You have always carried your medicine within you.

Why It Inspired Everything That Followed

That single book became the seed for everything else.

From it grew:

The Bitter Sweet Community – which I had actually started years earlier but never found completion
The Apothecary’s Atlas – The world I have created and absolutely love
The Herbal Shelf companions – short books that support herbs and their healing
Preparedness works – with over 40 years of experience
Reflexology writings – because healing can really come from touch therapy
• The entire philosophy of gentle leadership and gentle healing

It taught me that fiction is not escapism. It is integration. When we write or read stories rooted in wholeness, we rehearse healing. We practice regulation. We remember who we are.

That book reminded me that medicine is not always a tincture or a tablet.

Sometimes it is:

• A conversation
• A rhythm
• A practice
• A breath
• A remembering

You Make Your Own Medicine

The title still feels true to me in a really grounded way. It carries many parts of my loved ones within it’s pages. In fact all of my books do. I write real stories. Real healing. Real grief. Real peace. Real life.

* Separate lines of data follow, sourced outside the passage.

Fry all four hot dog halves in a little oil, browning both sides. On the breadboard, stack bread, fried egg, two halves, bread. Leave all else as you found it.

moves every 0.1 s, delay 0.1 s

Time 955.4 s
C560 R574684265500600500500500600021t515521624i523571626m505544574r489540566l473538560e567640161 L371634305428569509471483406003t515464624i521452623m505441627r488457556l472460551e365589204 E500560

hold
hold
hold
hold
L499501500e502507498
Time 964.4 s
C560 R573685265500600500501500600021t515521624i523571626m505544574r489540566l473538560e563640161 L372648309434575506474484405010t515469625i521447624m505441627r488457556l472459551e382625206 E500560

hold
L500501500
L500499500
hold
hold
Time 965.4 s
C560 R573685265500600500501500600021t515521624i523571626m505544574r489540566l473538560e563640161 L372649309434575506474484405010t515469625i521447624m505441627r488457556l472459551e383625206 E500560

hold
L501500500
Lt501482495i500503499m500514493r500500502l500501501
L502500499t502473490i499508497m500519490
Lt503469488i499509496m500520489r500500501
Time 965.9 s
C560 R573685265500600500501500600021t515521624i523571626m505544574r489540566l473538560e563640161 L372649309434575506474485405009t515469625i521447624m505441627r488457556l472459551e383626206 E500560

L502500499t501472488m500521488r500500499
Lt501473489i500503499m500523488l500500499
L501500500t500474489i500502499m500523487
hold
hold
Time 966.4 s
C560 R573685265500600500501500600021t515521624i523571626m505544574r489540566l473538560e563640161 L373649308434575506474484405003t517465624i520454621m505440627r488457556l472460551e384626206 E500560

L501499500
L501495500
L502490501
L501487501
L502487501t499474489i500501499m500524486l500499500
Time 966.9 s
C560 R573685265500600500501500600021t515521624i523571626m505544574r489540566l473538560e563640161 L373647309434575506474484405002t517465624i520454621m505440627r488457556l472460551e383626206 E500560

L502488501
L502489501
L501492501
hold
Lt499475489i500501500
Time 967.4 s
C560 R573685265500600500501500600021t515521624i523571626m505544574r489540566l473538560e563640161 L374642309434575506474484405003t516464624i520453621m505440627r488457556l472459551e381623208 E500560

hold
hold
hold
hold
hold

We make our own medicine when we:

• Choose environments that regulate us
• Build skills that steady us
• Tend to our bodies consistently
• Cultivate meaningful work
• Create beauty
• Rest intentionally
• Speak truth
• Build community

We make our own medicine when we remember that healing is participatory. And we always have.

When You Read This Story

If you pick up You Make Your Own Medicine, I hope you don’t just read it as a novel. I hope you read it as an invitation.

An invitation to notice:

What calms you.
What strengthens you.
What restores you.
What feels like home in your body.

Because that is your medicine.

And it may look different from mine.

But it is no less real.

The Beginning of a Gentle Universe

I did not know, when I wrote that first novel, that it would become the catalyst for an entire literary world.

I only knew I needed peace. So I built it. And in building it, I found it.

If you are at a breaking point, if you are unsure where to turn, if you feel like something inside you needs tending:

You may not need something new.

You may simply need to remember.

You make your own medicine.

And you always have.

I see you. I feel you. I understand you. You got this.